[Feb. 18, 1961] Lost and Found (Explorer 9 and Discoverer 20)

February is definitely making up for January’s relative paucity of space flights; this week, in particular, has been noteworthy. 

I’d held off reporting on NASA’s February 16 launch of Explorer 9 since, well, NASA lost it.  You see, the satellite’s beacon was tracked through half an orbit, but then the signal was lost, and no one could confirm that the thing was still up there.  Yesterday, the vehicle was tracked optically, and it looks as if the probe will be able to fulfill its mission.

‘What mission?’ you ask.  Explorer 9 is a big, polka-dot balloon.  Unlike Echo, whose main purpose is to bounce communications signals across continents, Explorer 9 is an incredibly simple experiment.  By tracking the path of the balloon, scientists can tell a great deal about the air density of the upper atmosphere and the effect of the sun and solar wind thereon.  They will also be able to refine their gravity maps of the world by tracing the satellite’s dips and rises as it travels.  It is the very simplicity of this satellite that allows it to function even without a functioning beacon.  As for the polka-dots, they are designed to help regulate the temperature of the 11-foot wide aluminum/mylar sphere.

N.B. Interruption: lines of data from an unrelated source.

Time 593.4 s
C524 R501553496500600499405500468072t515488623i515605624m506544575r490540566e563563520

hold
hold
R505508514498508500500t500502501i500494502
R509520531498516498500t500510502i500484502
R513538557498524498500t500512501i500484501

Perhaps more exciting than the satellite itself is the rocket that launched it.  It was a cheap, civilian-made, four-stage, solid-fuel rocket called Scout.  The exciting bit is that it’s the first purpose-built booster that isn’t a knock-off of a missile (technically, that honor might go to Vanguard, but it traces its origins to the Viking sounding rocket, itself an evolution of the V2).  It’s cheaper than the military missiles, too.  This launch is actually the second try of the Scout and balloon sat, the first ending in failure during ascent back in December.  The mission also marks the christening of a new orbital launch facility at Wallops Island, Virginia.  That base has been a sounding rocket pad for a long time, but now it joins Cape Canaveral and Vandenberg Air Force Base as an origin for true spaceflight missions.

In other news, the Air Force launched its twentieth Discoverer yesterday atop a Thor Agena rocket of decidedly military origin.  Once again, the capsule-return probe went into polar orbit, the kind that is best for espying global weather conditions…or enemy army bases.  The flyboys plan to wait an unprecedented four days to recover the capsule, which reportedly contains emulsions for detecting radiation, and probably also for catching a glimpse of Khruschev’s new Model A.  More on that as it crosses my desk.

In the meantime, I’m finishing up this month’s IF, and picked up a recent reprint of A.E.Van Vogt’s The War against the Rull.  We’ll see if I get those reviews done before the next space spectacular.